The idea of passing ownership is that after you give out a reference to something, you are also conceding ownership of that thing, and will no use it. So long as we don't use data
after giving out the reference (sending the slice on the channel), then we have properly passed ownership.
This problem is an extension of the general problem of shared state. Unlike, Rust, for example, Go doesn't have language constructs to properly control shared state. In order to reduce the chances of these errors, you could apply some strategies:
- Avoid passing references on channels: In the above example, the problem occurred once we started passing the data by reference, with a slice. This was only done to reduce the amount of memory coping done. Unless there was a pragmatic reason to do this optimization (a worthwhile performance difference was measured), it could be avoided entirely. Still, though, there are some data types in Go that are inherently a reference (e.g., maps and slices). If these types must be passed on a channel, then other strategies can be used.

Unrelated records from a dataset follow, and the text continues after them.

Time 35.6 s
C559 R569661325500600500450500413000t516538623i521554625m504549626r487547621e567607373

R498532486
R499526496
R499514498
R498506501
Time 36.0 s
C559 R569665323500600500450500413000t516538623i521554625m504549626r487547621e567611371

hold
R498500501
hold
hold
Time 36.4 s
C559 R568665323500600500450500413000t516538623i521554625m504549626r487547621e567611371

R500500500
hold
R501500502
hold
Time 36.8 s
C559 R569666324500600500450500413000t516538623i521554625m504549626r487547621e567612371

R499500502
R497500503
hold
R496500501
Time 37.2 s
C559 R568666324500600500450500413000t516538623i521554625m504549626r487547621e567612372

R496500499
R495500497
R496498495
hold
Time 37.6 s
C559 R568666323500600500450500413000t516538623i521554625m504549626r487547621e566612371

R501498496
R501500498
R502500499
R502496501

- Separate the data creation logic into functions: In the example above, we could refactor the code:
func sendData(c chan []int) {
var data [1000]int
// populate the data
// write a reference to data to the channel
c <- data[:]
}
c := make(chan []int)
// spawn some goroutines that read from this channel
// send some data
sendData(c)
The possibility of incorrectly using data
still exists, but now it's isolated to a small function with a clear intent. In theory, the isolation should make the code easier to understand, more obvious what the correct use of data
is, and fewer changes would have potential interaction with it.

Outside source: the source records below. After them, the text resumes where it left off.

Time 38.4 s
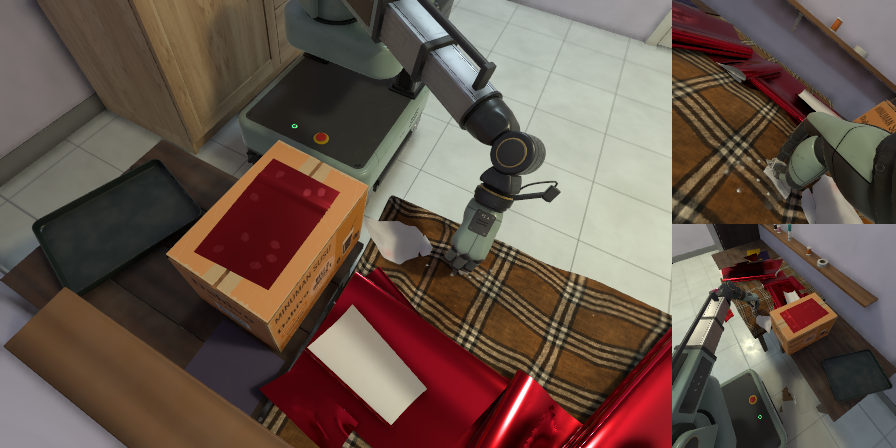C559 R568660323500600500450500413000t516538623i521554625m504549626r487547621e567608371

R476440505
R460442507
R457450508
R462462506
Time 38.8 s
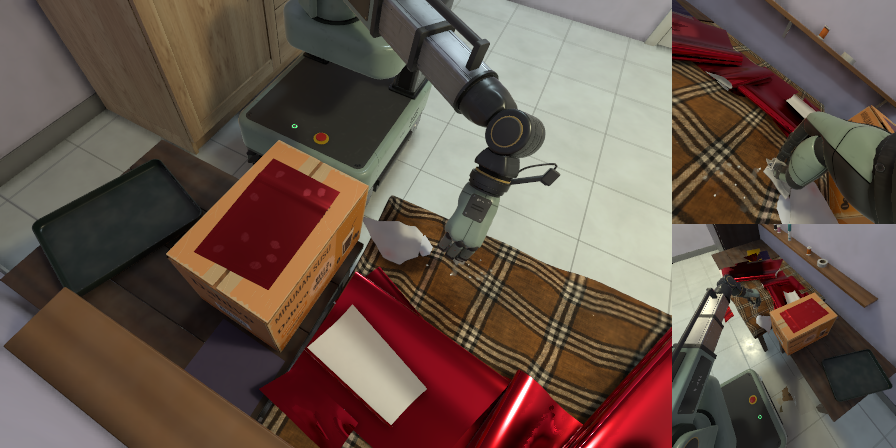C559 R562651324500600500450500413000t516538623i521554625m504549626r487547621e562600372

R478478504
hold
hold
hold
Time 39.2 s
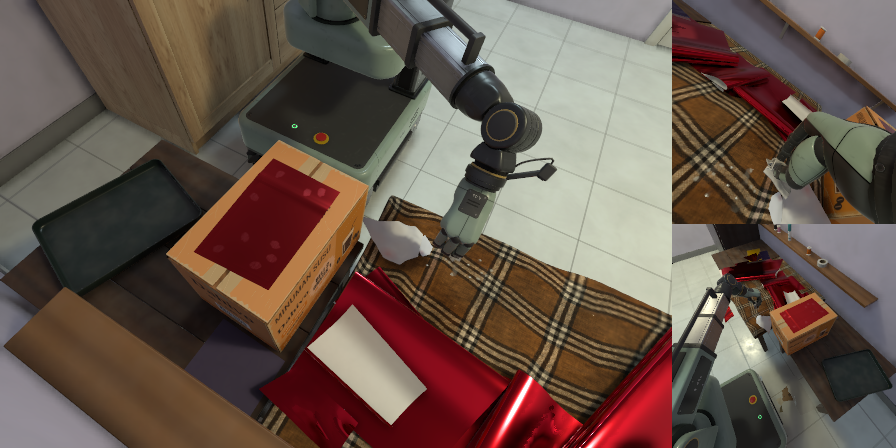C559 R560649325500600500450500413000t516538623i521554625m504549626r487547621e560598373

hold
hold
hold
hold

- Don't mix data pipelines with persistent state: By data pipeline, I mean two or more concurrent routines, between which data flows via channels. Expanding on the previous point, make the creation of owned references as close as possible to where they enter the data pipeline. Make space between where a goroutine receives data and where it sends it again or uses it, as tight as possible. In the general rules of ownership, you can only transfer ownership of something when you presently have full ownership of it. Due to this rule, you should avoid as much as possible, sending any reference on a channel that you didn't just create the referenced data immediately before sending. If you have a reference to any persistent or global state, it becomes much harder to ensure that ownership is respected.
By keeping the creation of the reference and the transfer of ownership in an isolated, global function, it should be harder to make errors. Then the only ways to violate the ownership rule are to:
- Leak the reference to global state
- Try to eliminate global variables and global state
- Leak the reference to a reference type parameter's state
- Don't take any reference type parameters in data sending functions
- Modify the reference data after sending the reference
- Put the send operation at the very end of the function. If necessary, you could put the send inside a defered call.
There's no perfect solution to eliminate all shared state issues (even in Rust they sometimes exist in practice), but I hope these strategies will help you think about how to tackle this problem.